Una madrugada, al volver de una juerga en el Podol, a la que habían asistido varios comisarios bolcheviques, me detuvieron y me mandaron a los calabozos de la Checa. Pasé varias horas tirado en una tarima con ocho o diez presos, que de tiempo en tiempo despertaban sobresaltados, creyendo que les iban a matar. Mischa, cuando se enteró de que yo estaba preso, me puso en libertad.

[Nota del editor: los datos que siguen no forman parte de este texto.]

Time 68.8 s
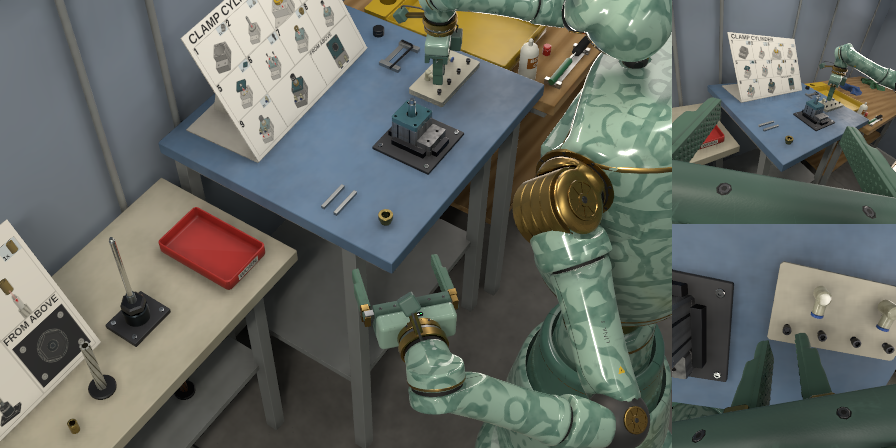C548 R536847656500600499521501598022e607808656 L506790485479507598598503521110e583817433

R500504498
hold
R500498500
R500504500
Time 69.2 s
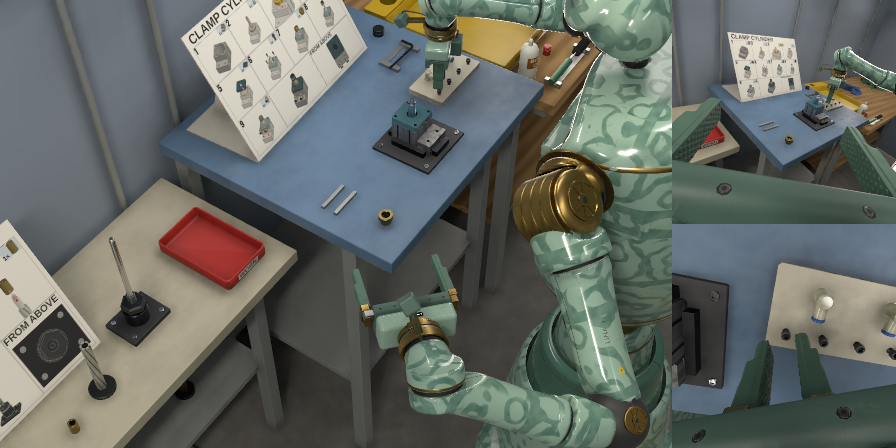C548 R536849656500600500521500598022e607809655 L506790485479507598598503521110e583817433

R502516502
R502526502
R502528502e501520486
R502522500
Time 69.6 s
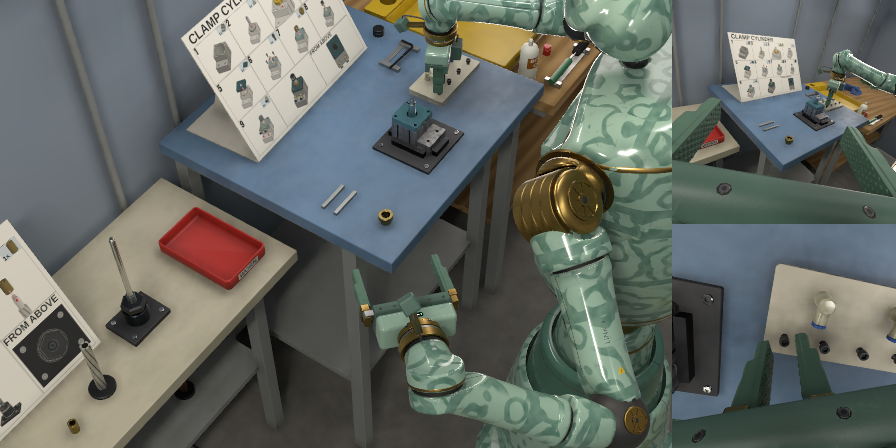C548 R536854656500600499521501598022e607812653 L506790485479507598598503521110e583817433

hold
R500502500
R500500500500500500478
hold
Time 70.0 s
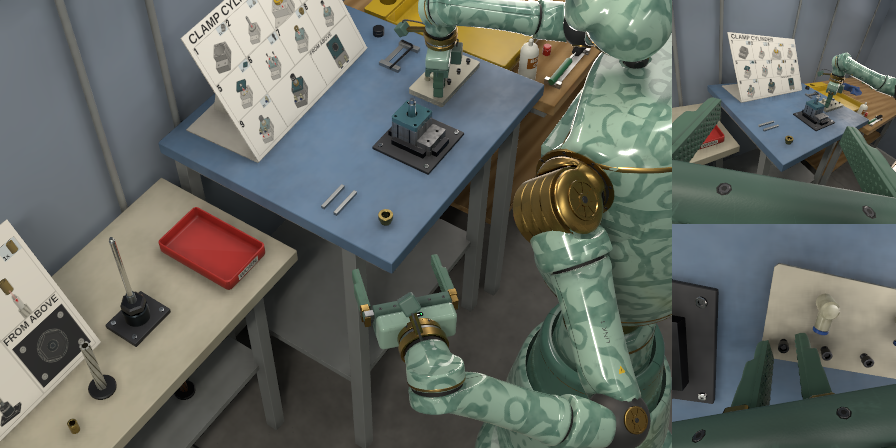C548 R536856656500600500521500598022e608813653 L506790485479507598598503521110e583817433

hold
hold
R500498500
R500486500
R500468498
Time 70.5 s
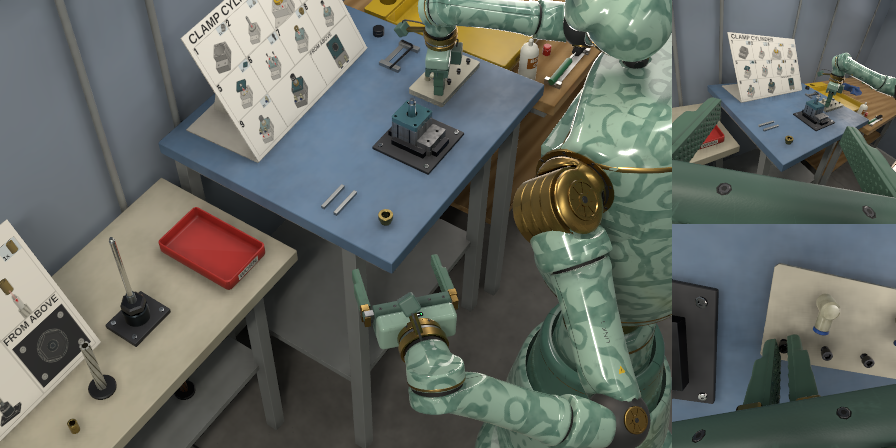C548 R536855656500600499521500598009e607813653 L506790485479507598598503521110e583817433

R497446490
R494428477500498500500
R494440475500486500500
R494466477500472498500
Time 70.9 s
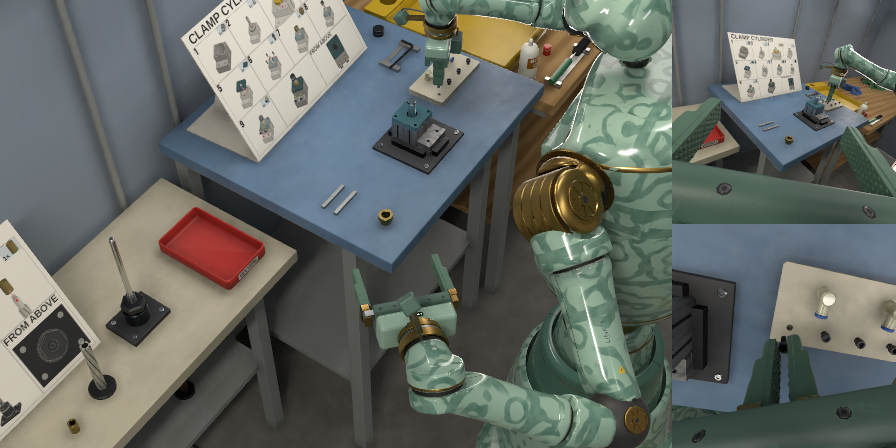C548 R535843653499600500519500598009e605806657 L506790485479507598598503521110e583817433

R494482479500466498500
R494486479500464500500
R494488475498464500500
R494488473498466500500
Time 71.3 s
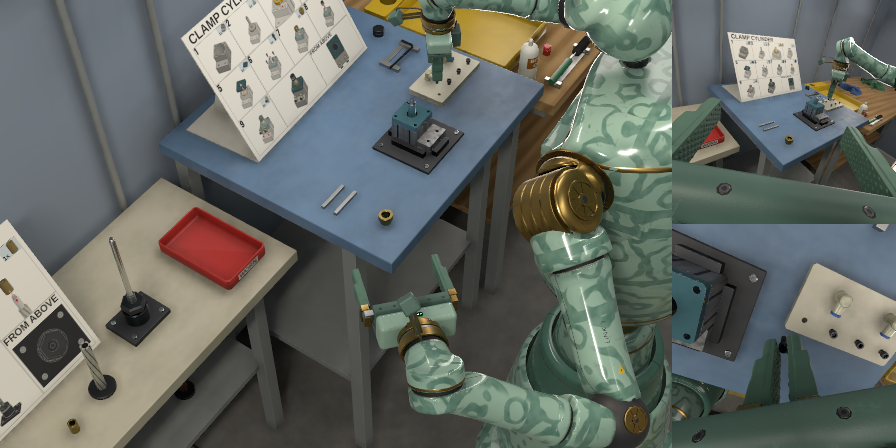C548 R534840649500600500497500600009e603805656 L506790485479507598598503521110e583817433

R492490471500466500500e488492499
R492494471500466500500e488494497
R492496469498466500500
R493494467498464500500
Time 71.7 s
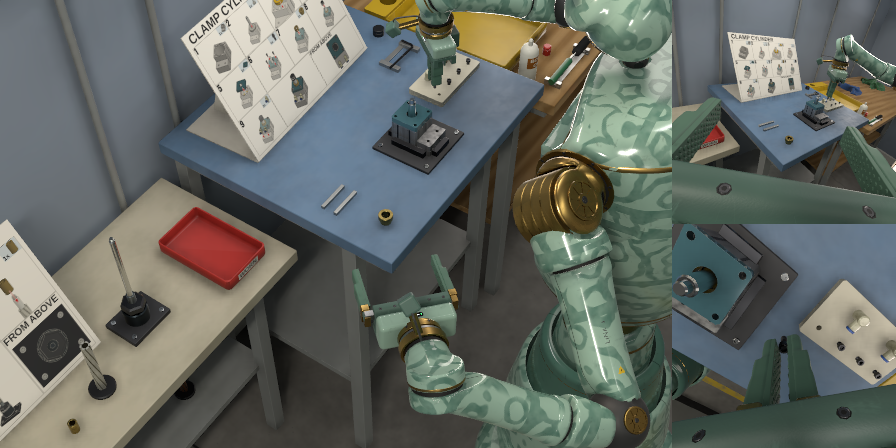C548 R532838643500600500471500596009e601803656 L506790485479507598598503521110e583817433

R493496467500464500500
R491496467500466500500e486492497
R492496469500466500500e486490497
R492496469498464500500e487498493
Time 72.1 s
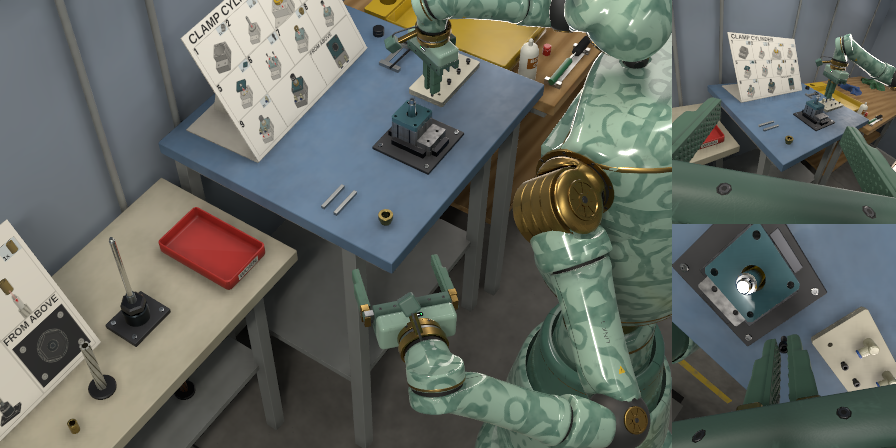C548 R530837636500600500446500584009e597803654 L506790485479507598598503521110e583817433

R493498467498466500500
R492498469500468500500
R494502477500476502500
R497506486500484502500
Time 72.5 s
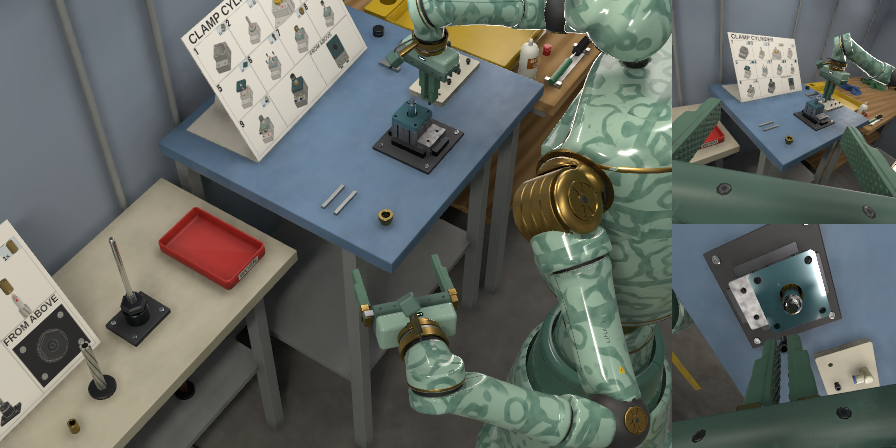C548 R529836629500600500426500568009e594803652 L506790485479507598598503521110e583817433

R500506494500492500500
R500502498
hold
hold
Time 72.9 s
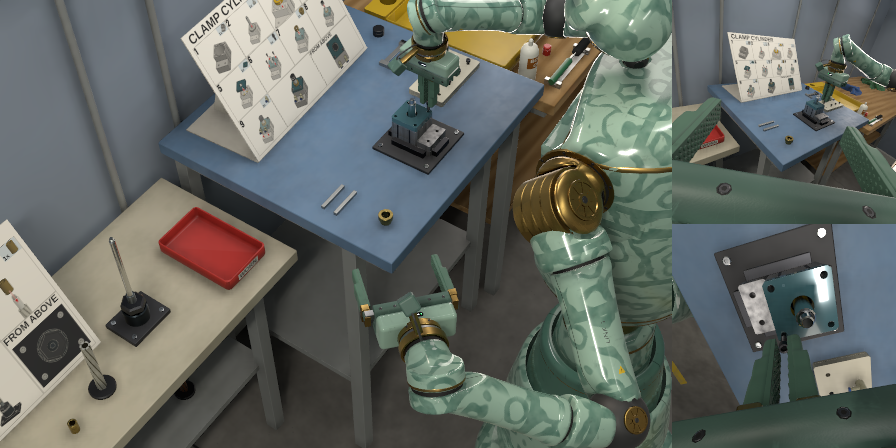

Por aquel entonces se presentó en Kiev aquel judío de Minsk, amigo mío, que se llamaba Paulich. Venía por encargo de un general del ejército blanco para sacar de Kiev a su mujer y a su hija. La empresa era arriesgada, porque a base de una falsificación de documentos, Paulich tenía que pasarlas como si fuesen su mujer y su hija propias; pero el general pagaba bien. Nosotros no nos atrevimos a correr la aventura de intentar una huida aprovechando aquella coyuntura; pero ayudamos a Paulich y lo tuvimos escondido en el circo hasta el momento oportuno. La cosa salió bien y se ganó un buen dinero. Recientemente he sabido que Paulich vive ahora en Hamburgo con holgura. El circo iba de mal en peor: en las pocas funciones que se daban no se recaudaba un céntimo; todo el público era «tifus». Antonio y yo trabajábamos algunas veces por nuestra cuenta y decidimos dedicarnos a la venta ambulante de tabaco. Obtuve un permiso, por el que me cobraron los bolcheviques doscientos rublos, y me instalé con una sombrerera por establecimiento a la puerta del hotel donde estaban alojados los jefes bolcheviques; casi todos eran parroquianos nuestros. Antonio, Sole y yo nos turnábamos, y si no ganábamos dinero, por lo menos justificábamos nuestra existencia. Eso sí; hacíamos unas cifras de ventas sorprendentes. Baste decir que diez cigarrillos costaban cinco mil rublos, y que llegó un momento en que valía mil rublos un solo cigarro.
«Tres horas me bastan para no dejar un judío con vida»
Empezó a hablarse de la posible vuelta del ejército blanco. Los bolcheviques habían sufrido algunos reveses en el campo y se temía un ataque a fondo sobre Kiev. Los judíos del Podol, aterrorizados, pidieron armas a los bolcheviques, dispuestos a vender caras sus vidas, pues sabían por experiencia que para ellos no habría cuartel. Se dijo entonces que Bagdanov, al iniciarse el avance de los blancos, había pedido permiso al general Denikin para estar tres horas en Kiev con su tropa.
—¿Qué piensas hacer? —le preguntó Denikin.